Request Hedging: Accelerate Your App by Firing Duplicate Requests

Users notice slow requests. Even if 99% finish quickly, that 1% "long-tail" latency can make your app feel sluggish. Request hedging solves this by speculatively firing a second duplicate after a short delay, racing to beat outliers before they impact the UI.
Why the Slowest 1% of Requests Matter
The time it takes for the slowest 1% of requests to finish is known as P99 latency. Users are sensitive to slowness, and in architectures where a page render hits 50 microservices, one bad service can drag the whole page down.
Google's Bigtable team discovered that firing a second copy of a read after just 10 milliseconds cut their P99.9 latency by 96% while adding only 2% extra traffic. That's cheaper than a single extra VM instance and far more predictable.
What Exactly Is Request Hedging?
Send the original request. If no response arrives within a small hedge delay, send a duplicate to another healthy replica. Return whichever finishes first and cancel the other.

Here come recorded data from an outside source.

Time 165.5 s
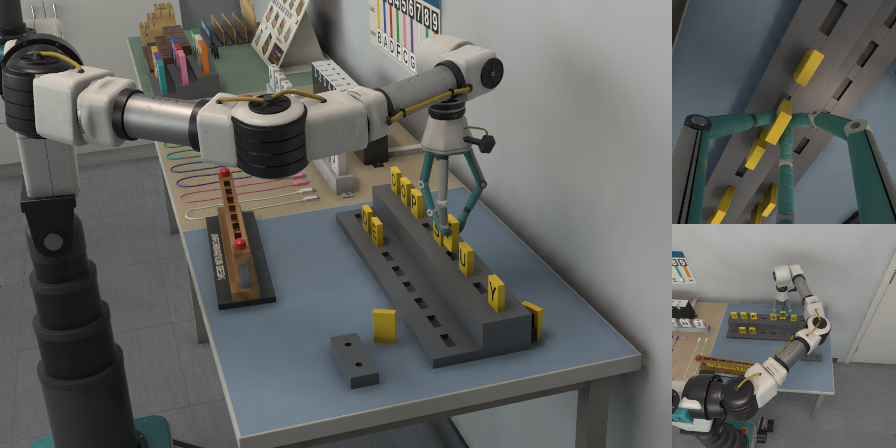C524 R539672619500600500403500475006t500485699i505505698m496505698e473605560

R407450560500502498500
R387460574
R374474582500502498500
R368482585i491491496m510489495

It works because outliers are random (network hiccups don't hit every server at once) and because most requests finish fast, so the duplicate rarely runs long. You pay a small burst of extra load to avoid a big, visible stall.
How to Fit Hedging Into a Next.js + Sitecore + .NET Stack
Next.js (browser or Vercel Edge)
export async function hedgedFetch(urls: string[], delayMs = 50) {
const controller = new AbortController();
const timer = setTimeout(() => {
if (urls.length > 1) fetch(urls[1], { signal: controller.signal });
}, delayMs);
try {
const winner = await Promise.any(
urls.map(u => fetch(u, { signal: controller.signal }))
);
return winner;
} finally {
clearTimeout(timer);
controller.abort();
}
}This races two region endpoints, returns the fastest response, and cancels the slower request via AbortController.
.NET Back-end (gRPC)
{
"methodConfig": [{
"name": [{ "service": "ProductCatalog" }],
"hedgingPolicy": {
"maxAttempts": 2,
"hedgingDelay": "0.03s",
"nonFatalStatusCodes": ["UNAVAILABLE", "DEADLINE_EXCEEDED"]
}
}]
}.NET Back-end (HTTP)
builder.Services.AddHttpClient("edge")
.AddStandardHedgingHandler(o => o.MaxAttempts = 2);Envoy / Istio Sidecars
route:
per_filter_config:
envoy.hedging:
hedge_on_per_try_timeout: true
initial_hedge_delay: 0.02s
max_requests: 2Sitecore Experience Edge
Experience Edge already runs in multiple regions. Expose two region-specific GraphQL URLs to the client and let the hedged fetch pick the fastest.
Roll-out Checklist
- Measure first. Capture your current P50, P95, P99, P99.9 latencies per hop.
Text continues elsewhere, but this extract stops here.